On Sat, 5 Oct 2019 09:03:45 -0700 (PDT), Benoit <[email protected]> wrote:
...
> Finally, maybe you could put some of the information you gave here in the
> youtube description of the video.
Fair enough.
Below is the descriptive text for the video. I can edit it after the video is
made public, but best to be accurate in the first place.
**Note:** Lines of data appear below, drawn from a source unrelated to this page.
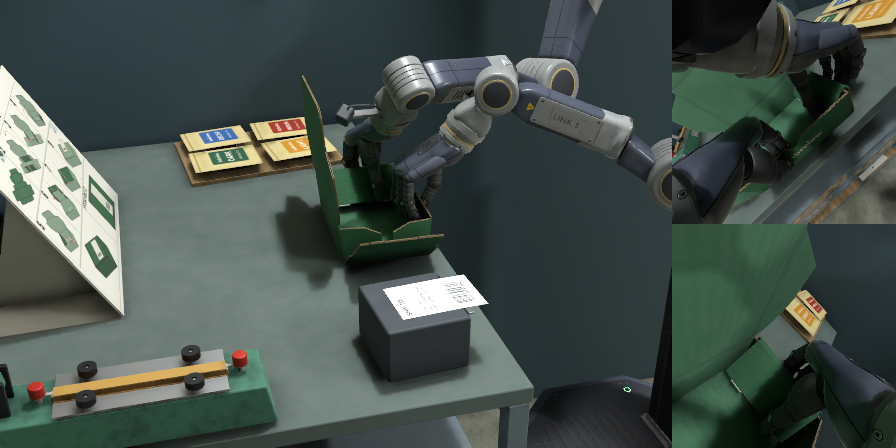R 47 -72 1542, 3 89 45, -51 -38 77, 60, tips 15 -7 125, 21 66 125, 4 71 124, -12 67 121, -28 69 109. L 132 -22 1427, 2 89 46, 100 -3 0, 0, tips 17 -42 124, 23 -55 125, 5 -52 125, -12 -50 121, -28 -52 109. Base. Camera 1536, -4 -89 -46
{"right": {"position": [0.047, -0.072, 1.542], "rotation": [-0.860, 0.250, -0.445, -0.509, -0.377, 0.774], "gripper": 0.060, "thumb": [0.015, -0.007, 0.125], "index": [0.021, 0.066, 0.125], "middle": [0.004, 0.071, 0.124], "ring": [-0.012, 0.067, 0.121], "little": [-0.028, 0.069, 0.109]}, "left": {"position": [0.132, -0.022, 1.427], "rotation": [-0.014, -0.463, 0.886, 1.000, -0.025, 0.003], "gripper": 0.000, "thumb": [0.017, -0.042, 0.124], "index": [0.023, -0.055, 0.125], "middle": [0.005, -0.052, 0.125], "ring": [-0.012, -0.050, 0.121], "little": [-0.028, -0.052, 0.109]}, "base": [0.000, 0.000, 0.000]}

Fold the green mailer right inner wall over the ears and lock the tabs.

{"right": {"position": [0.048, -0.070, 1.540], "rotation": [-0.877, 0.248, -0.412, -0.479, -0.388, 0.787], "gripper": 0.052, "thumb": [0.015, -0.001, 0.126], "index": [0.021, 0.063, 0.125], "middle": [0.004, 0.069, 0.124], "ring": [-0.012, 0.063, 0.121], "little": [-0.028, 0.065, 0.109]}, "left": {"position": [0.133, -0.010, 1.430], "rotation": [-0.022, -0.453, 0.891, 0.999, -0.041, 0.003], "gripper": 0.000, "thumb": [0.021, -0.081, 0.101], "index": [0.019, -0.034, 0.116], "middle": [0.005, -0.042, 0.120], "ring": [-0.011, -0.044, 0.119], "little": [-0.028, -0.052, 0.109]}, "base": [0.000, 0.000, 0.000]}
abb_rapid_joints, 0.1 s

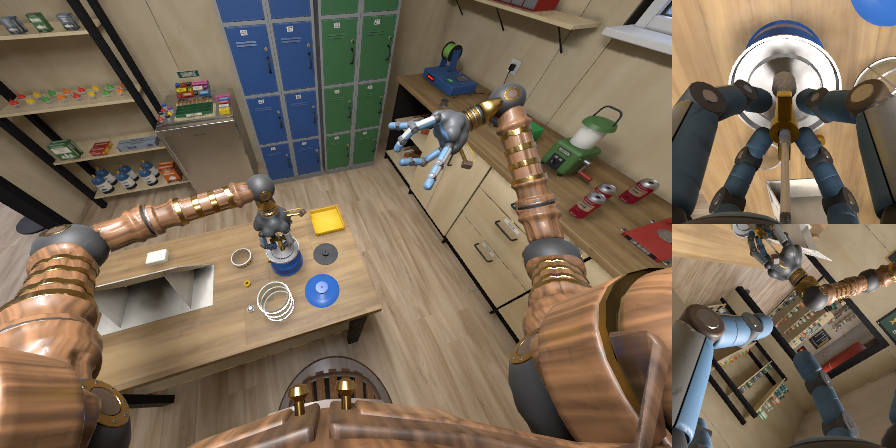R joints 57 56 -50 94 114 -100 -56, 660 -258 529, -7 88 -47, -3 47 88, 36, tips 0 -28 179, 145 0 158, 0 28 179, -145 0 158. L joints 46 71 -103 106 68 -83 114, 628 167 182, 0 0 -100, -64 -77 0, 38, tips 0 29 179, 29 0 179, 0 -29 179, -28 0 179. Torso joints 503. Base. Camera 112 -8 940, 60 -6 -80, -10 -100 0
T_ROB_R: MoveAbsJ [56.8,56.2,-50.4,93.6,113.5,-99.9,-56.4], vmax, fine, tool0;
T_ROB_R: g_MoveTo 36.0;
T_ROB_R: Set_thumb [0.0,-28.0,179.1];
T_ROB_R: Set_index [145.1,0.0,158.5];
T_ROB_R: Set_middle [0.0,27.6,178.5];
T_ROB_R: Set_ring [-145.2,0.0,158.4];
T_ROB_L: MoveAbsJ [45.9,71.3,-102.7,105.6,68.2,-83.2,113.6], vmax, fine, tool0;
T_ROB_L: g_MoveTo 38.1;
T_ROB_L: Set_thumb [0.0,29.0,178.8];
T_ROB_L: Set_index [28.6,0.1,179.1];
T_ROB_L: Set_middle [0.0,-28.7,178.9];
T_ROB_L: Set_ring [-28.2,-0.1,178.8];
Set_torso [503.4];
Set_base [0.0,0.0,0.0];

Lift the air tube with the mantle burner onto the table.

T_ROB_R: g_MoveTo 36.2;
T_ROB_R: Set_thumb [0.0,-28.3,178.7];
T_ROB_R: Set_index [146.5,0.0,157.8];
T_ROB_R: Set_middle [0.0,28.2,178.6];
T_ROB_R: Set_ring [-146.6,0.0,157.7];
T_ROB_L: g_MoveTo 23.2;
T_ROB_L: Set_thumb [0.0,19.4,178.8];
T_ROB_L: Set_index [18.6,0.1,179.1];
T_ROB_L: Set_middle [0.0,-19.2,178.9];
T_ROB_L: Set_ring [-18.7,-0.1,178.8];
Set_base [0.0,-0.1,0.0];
If anyone has any recommendations, let me know. We can't answer every
question, but if someone stumbles upon this, we can provide some information
and a hyperlink for more.
--- David A. Wheeler
================================================
This is a view of the contributions to the Metamath set.mm (Metamath Proof
Explorer (MPE)) database using Gource through 2019-09-26. This view was
created by David A. Wheeler. Music by audionautix.com - "Threshold" by Jason
Shaw, CC-BY-3.0 Unported. This video is released under the Creative Commons
CC-BY-3.0 Unported license.
In this visualization, contributions are shown over time (the increasing date
is shown at the top center). Tiny circles are assertions (most are proven, the
near-white ones are axioms or definitions), note that there are more and more
over time. The "flashes" from people to the assertions are initial
contributions or modifications of some kind. The major areas (each with a
different color) represent the top headings of set.mm, with branches inside the
major areas representing level 2 headings.
Unlike the Gource visualization through 2019-09-26, this visualization shows
initial contributions AND modifications, fixes some attributions, adds
captions, and has various visual improvements.
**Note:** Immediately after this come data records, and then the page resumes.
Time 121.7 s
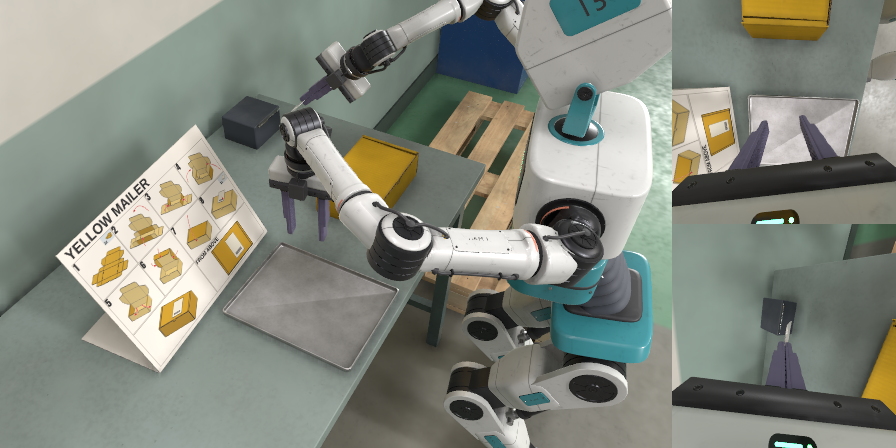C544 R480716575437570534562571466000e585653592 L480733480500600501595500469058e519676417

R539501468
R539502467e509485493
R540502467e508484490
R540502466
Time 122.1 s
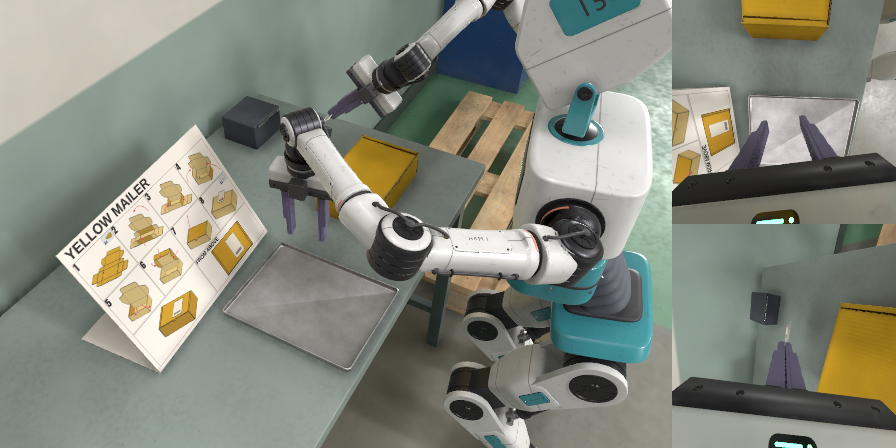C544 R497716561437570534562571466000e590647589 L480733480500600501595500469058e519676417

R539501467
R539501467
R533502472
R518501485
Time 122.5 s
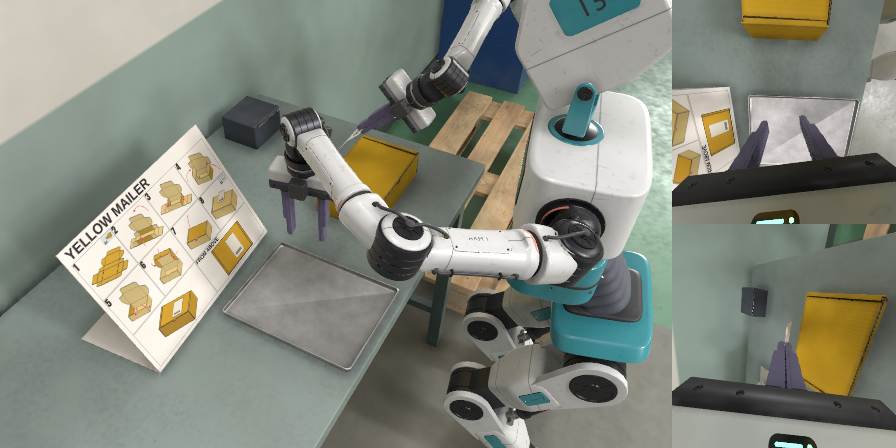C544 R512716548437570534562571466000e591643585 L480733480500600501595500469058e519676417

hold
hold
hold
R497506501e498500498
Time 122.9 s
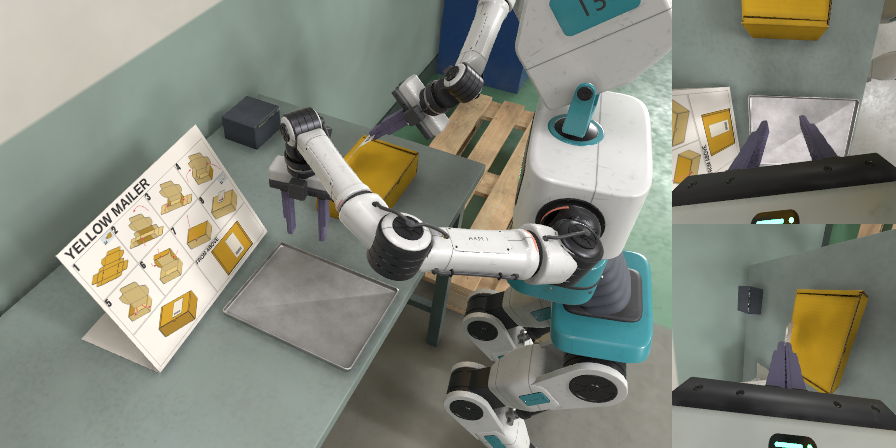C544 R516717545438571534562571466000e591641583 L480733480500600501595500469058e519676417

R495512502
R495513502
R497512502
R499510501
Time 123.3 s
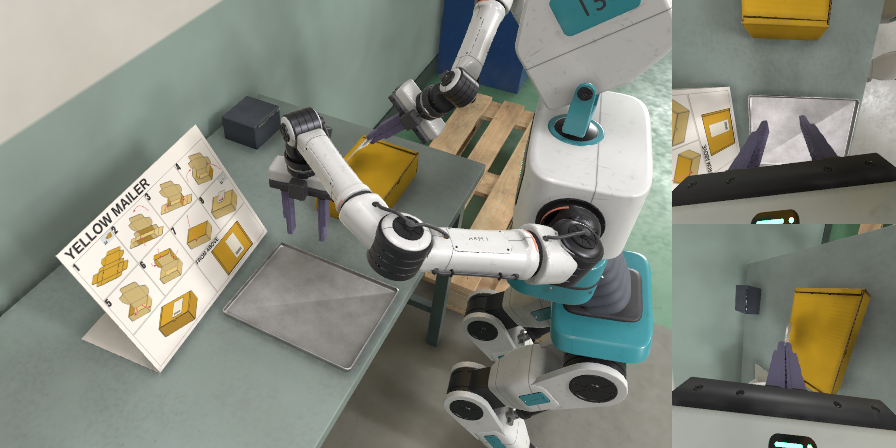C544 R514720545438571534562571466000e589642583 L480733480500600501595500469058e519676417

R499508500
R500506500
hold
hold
The initial "exploding" effect is likely due in part because of the over 500
theorems dated 5-Aug-1993, which is when Norman Megill first added a date stamp
to metamath.exe. Of course these were not done in one day but are the result of
off and on effort in his spare time during earlier months, before he kept track
of dates. Norman does not think it is possible to recover those missing early
dates.
The section "CLASSICAL FIRST-ORDER LOGIC WITH EQUALITY" formally defines the
logic system we use in set.mm. In particular, it defines symbols for declaring
truthful statements, along with rules for deriving truthful statements from
other truthful statements. But that's not enough; we need something to talk
*about*. The section "ZF (ZERMELO-FRAENKEL) SET THEORY" allows us to assert
properties of arbitrary mathematical objects called "sets." The section "REAL
AND COMPLEX NUMBERS" derives the basics of real and complex numbers; in it we
first construct real and complex numbers ("prove that numbers exist"),
axiomatize them, derive their basic properties, and define important operations
and subsets.
While set.mm is the largest Metamath database, there are other databases such
as iset.mm (which uses intuitionistic logic).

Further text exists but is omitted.